(296a) Characterization of Internal Structure in Composite Latex Dispersions Using Contrast Variation Neutron Scattering

The characterization of phase segregation in composite nanoparticles is of fundamental interest for a number of applications. Our group is developing aqueous dispersions of conjugated polymer/fullerene nanoparticles for organic solar cell applications made from poly(3-hexlythiophene) (P3HT) and [6,6] phenyl-C₆₁-butyric acid methyl ester (PCBM). Composite nanoparticles (CNPs) that incorporate these materials can have complex internal structures depending on how the particles are prepared and on their composition. Due to insufficient contrast, electron microscopy provides little information about their internal phase segregation, which is critical to understanding how such dispersions will perform in devices. Structural information of CNPs can also be obtained from contrast variation Small Angle Neutron Scattering (SANS) measurements. By varying the H₂O/D₂O content in the aqueous phase of these dispersions, scattering profiles are obtained as a function of bulk phase contrast. These profiles are then fit using the Guinier approximation to obtain the radius of gyration of the dispersions as a function of contrast with the bulk solvent.

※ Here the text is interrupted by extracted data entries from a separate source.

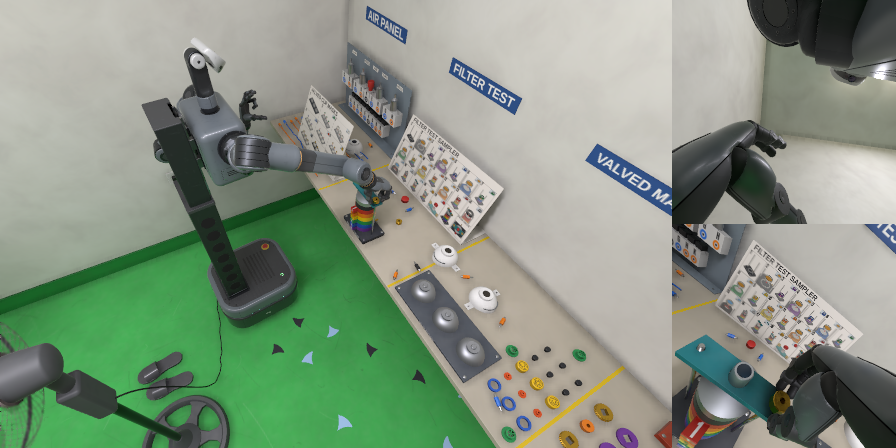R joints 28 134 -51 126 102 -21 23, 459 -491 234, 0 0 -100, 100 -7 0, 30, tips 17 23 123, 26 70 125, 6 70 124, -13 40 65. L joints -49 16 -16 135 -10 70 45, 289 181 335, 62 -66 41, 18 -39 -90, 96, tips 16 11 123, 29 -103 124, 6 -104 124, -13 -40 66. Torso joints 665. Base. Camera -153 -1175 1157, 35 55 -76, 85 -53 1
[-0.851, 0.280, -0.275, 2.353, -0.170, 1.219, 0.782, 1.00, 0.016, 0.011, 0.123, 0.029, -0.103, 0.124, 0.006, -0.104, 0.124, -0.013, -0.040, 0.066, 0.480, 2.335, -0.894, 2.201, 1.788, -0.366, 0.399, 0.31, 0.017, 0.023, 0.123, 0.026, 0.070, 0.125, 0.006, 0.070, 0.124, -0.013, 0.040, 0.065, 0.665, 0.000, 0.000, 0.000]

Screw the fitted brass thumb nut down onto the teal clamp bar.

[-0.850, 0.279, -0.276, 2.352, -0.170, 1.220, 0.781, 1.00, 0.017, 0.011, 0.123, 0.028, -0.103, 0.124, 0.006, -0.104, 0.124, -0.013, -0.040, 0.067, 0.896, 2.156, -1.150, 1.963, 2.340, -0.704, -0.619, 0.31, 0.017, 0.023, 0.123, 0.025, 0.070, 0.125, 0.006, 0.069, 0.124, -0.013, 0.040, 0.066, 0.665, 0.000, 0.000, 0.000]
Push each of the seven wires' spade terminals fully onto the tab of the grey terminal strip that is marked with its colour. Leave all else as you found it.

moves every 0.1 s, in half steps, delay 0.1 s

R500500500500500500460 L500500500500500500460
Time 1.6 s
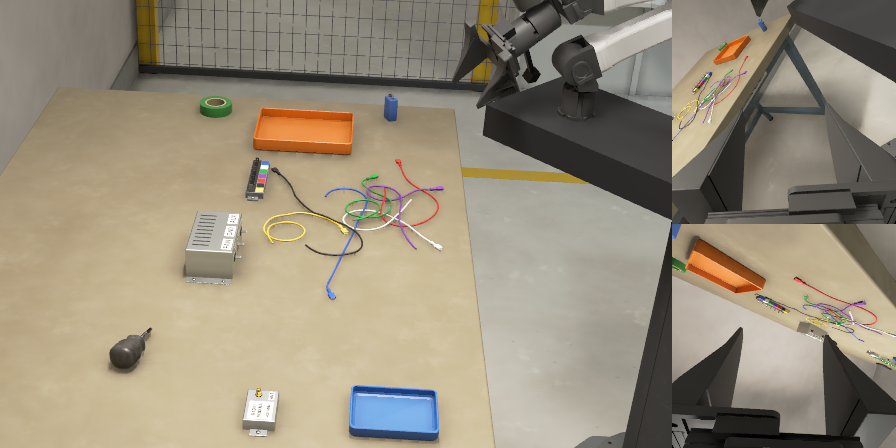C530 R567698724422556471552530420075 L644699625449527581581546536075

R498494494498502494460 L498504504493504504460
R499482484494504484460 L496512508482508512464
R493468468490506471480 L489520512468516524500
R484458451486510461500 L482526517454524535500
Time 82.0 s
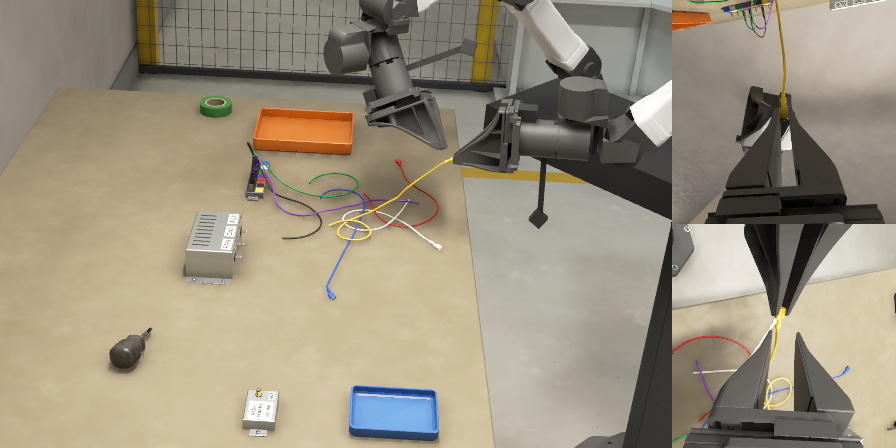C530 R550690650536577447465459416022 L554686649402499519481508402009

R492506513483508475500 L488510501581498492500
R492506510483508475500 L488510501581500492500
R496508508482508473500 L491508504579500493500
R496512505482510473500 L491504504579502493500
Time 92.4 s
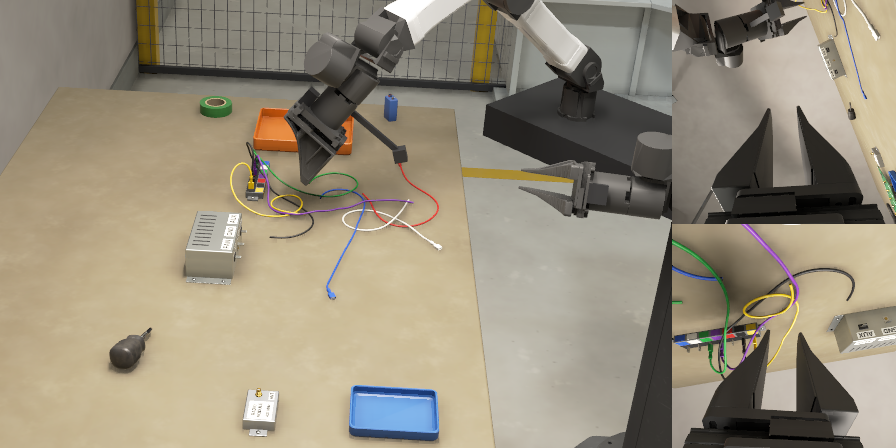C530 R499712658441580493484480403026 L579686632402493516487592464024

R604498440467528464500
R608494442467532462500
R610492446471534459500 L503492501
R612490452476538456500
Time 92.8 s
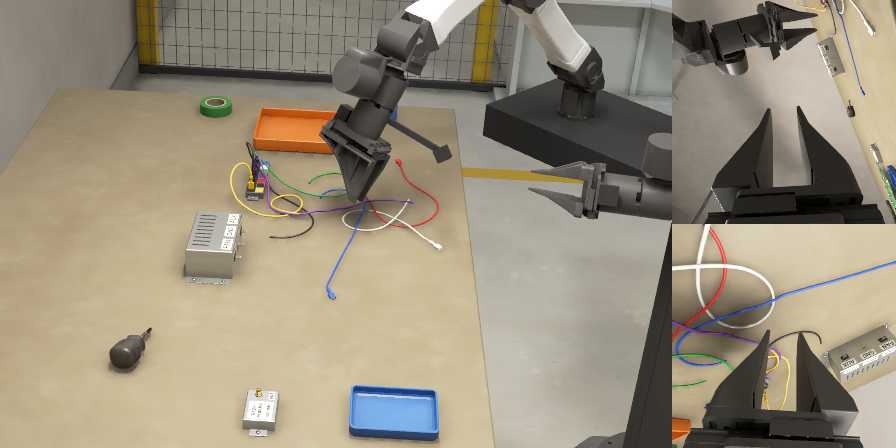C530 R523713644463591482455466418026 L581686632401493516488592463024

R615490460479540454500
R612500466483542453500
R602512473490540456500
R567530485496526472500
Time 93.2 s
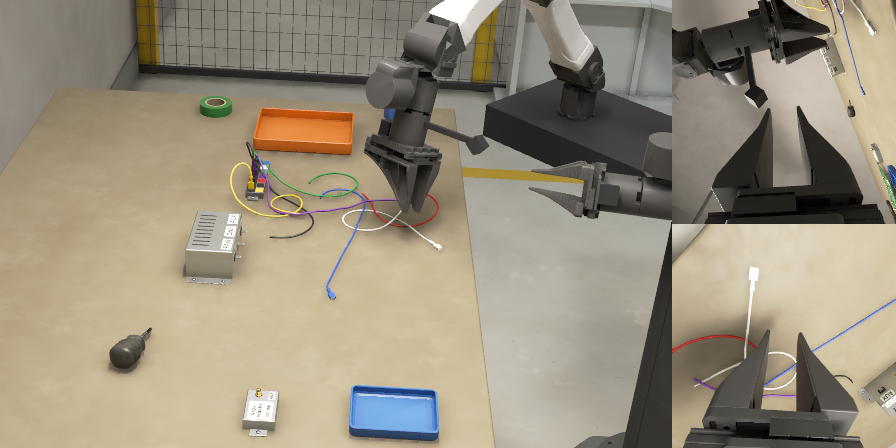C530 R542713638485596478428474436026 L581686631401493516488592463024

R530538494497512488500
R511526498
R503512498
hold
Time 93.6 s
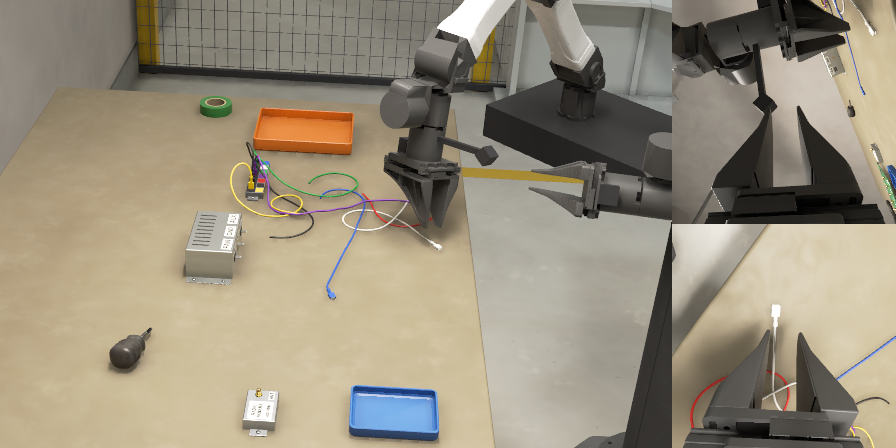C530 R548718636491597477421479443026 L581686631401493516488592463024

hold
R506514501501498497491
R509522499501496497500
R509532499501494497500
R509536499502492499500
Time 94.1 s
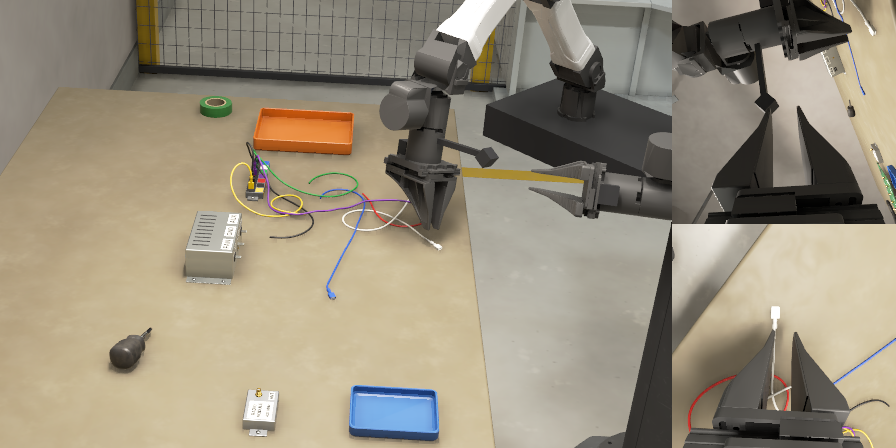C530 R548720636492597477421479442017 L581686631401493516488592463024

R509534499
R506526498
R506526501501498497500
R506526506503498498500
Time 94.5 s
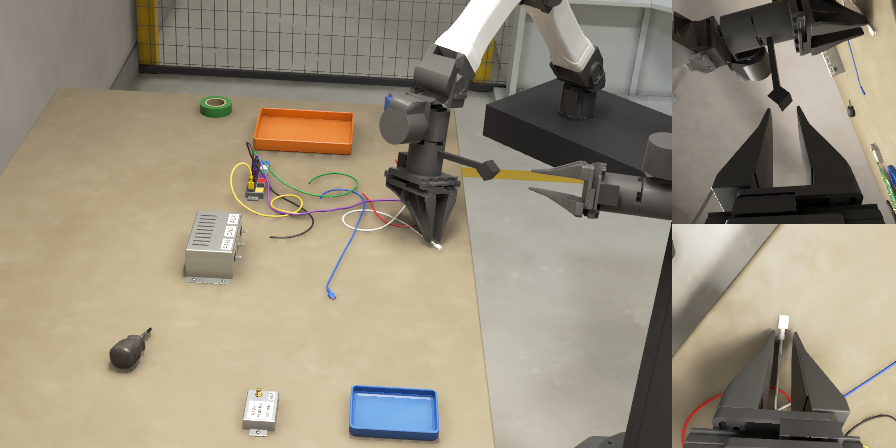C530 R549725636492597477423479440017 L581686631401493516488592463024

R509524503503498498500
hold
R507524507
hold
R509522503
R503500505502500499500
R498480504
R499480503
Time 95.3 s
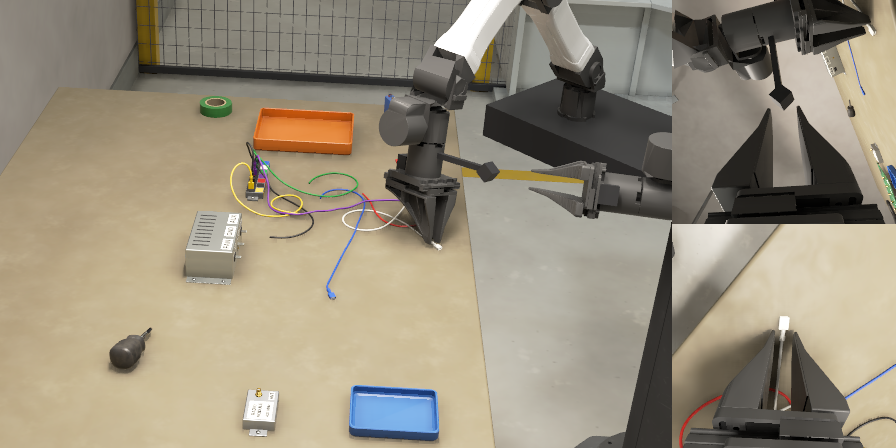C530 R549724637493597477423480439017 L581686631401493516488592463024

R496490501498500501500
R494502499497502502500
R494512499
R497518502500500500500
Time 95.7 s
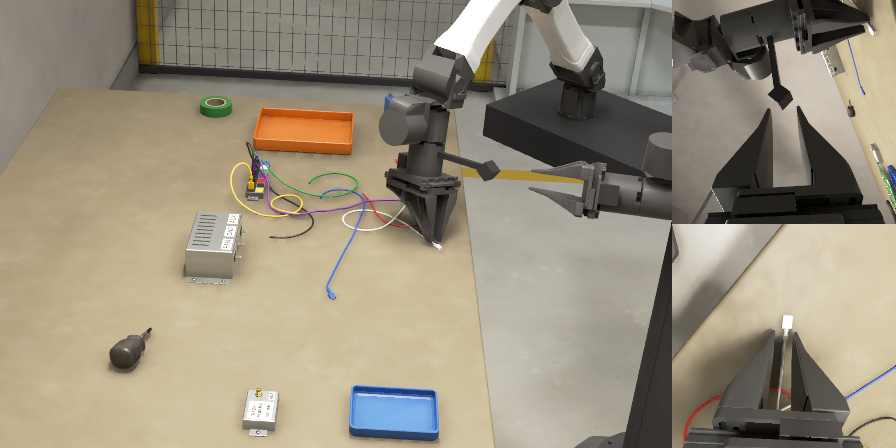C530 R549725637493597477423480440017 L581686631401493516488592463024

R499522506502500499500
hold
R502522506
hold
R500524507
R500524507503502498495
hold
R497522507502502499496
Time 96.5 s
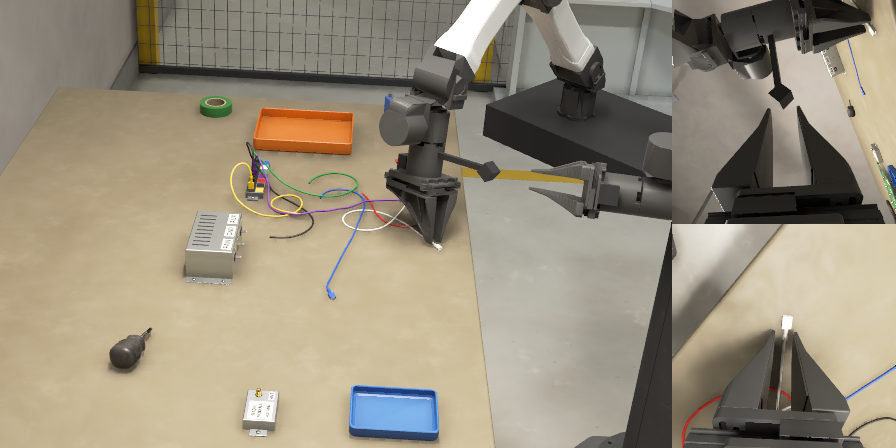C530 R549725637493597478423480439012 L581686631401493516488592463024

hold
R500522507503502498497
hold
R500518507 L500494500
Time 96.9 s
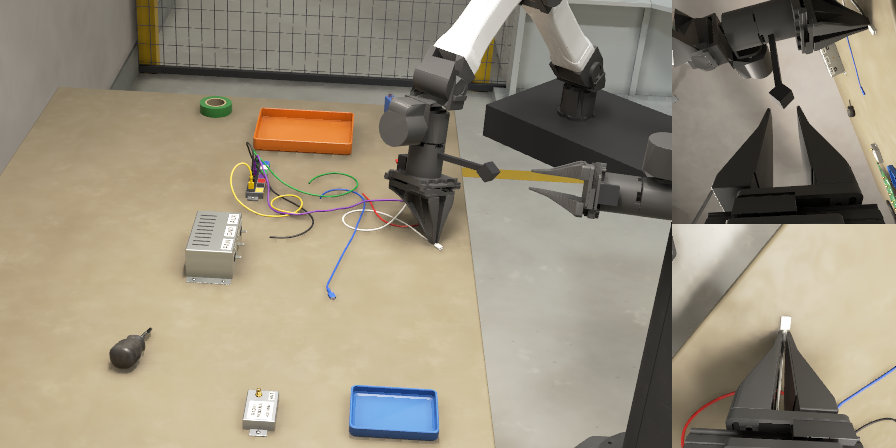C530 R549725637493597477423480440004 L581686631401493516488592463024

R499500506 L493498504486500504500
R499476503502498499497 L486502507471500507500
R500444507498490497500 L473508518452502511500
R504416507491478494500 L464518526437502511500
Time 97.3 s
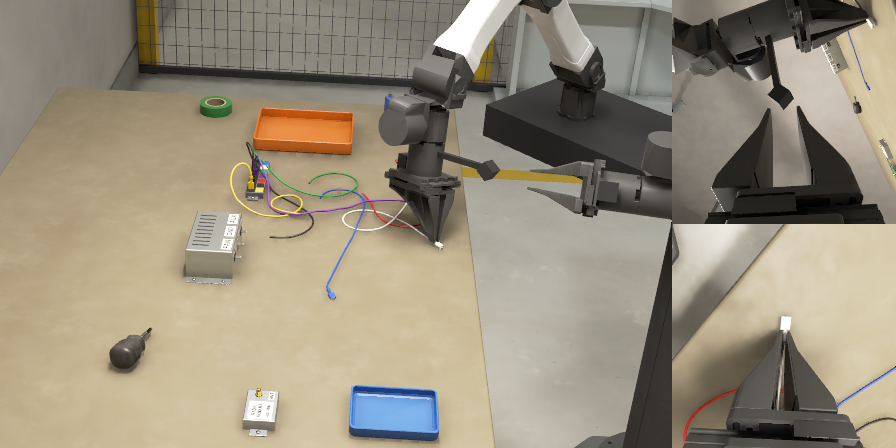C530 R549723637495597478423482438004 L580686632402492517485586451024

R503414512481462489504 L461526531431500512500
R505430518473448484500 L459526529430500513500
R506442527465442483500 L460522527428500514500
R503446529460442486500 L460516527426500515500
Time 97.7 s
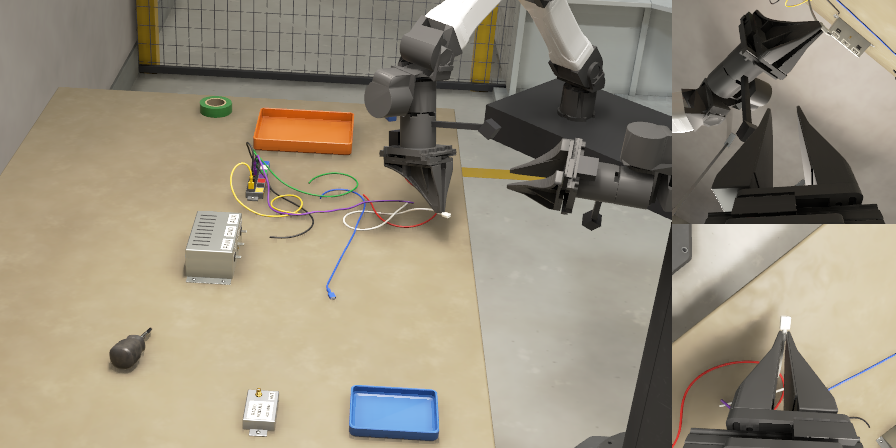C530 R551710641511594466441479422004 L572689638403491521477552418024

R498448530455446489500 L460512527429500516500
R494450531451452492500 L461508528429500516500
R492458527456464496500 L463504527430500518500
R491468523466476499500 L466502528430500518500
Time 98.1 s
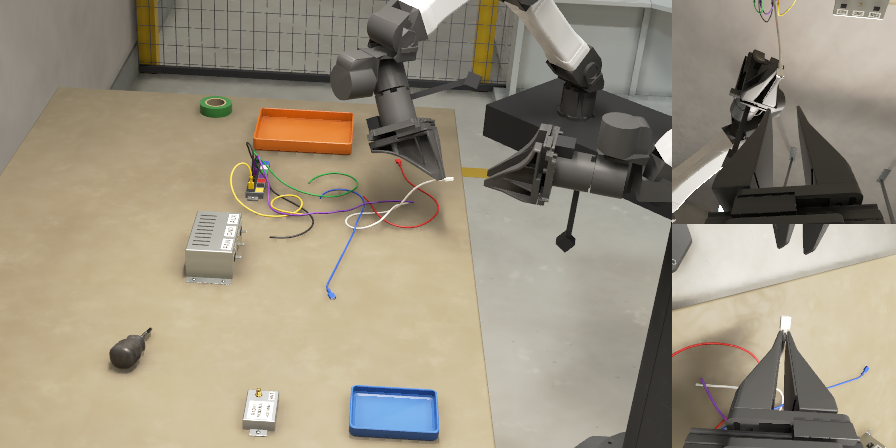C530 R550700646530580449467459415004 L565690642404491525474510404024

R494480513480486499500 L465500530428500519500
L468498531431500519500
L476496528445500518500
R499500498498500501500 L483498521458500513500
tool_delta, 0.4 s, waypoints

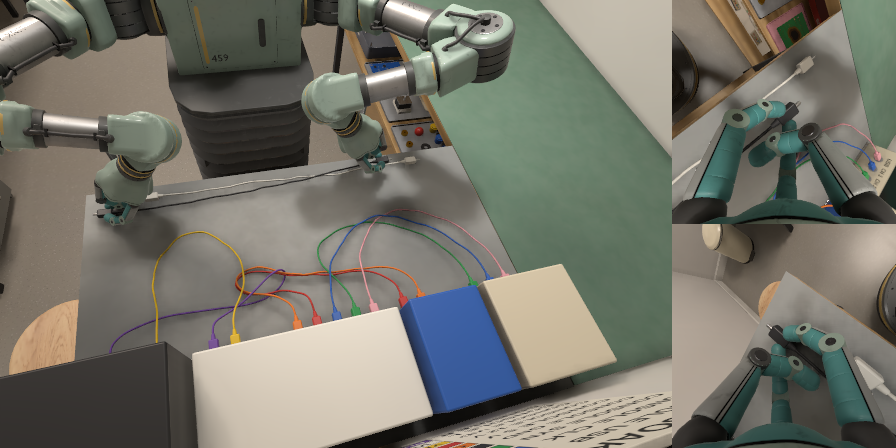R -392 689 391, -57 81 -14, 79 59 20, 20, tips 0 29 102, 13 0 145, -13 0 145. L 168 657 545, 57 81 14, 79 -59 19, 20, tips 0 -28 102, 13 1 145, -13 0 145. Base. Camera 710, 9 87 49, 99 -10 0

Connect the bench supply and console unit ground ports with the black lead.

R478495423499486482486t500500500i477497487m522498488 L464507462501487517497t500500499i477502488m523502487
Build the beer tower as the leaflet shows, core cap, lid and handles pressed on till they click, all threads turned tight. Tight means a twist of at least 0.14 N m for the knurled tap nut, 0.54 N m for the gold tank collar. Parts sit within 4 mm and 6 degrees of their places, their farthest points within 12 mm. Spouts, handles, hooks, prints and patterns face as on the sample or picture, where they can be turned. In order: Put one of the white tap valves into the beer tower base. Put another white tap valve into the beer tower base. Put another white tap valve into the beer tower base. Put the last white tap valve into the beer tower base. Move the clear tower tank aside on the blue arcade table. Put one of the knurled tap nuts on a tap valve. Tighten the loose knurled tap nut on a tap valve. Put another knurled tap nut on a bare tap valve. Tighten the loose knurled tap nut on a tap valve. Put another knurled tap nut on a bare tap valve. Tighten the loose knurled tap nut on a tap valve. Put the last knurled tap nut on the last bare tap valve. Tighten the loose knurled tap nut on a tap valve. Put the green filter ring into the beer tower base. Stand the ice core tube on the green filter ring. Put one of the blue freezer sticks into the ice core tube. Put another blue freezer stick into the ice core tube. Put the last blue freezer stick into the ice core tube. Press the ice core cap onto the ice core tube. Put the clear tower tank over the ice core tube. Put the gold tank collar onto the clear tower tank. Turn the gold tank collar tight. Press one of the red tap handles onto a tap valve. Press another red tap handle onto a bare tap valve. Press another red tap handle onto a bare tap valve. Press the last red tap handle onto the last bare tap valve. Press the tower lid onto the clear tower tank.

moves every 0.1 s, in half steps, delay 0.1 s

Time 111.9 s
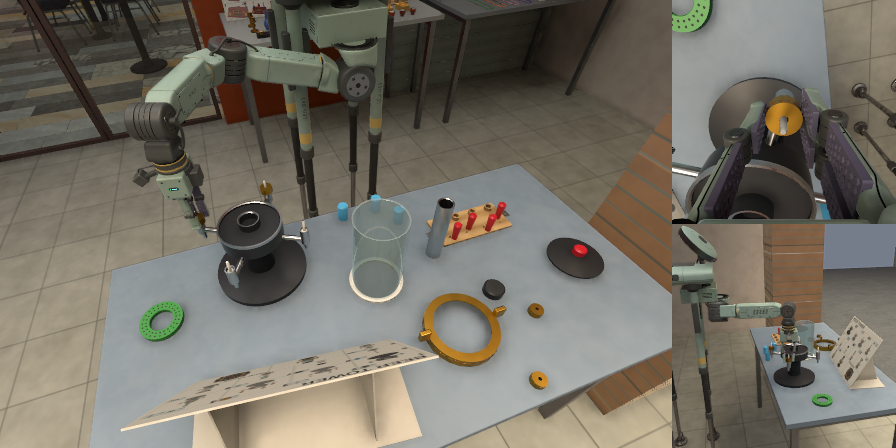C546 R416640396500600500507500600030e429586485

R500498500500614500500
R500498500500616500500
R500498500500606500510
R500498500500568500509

For nanoparticles composed of two or more components, this functional dependence was first described by Stuhrmann.¹The application of the Stuhrmann analysis yields valuable information about the eccentricity, distribution and overall size of inhomogeneities internal to these composite nanoparticles. This approach proves to be a robust method to describe the internal structures of composite nanoparticles.

1.Stuhrmann, H. B. et al. Shape of the 50S subunit of Escherichia coli ribosomes. Proceedings of the National Academy of Sciences of the United States of America 74, 2316–20 (1977).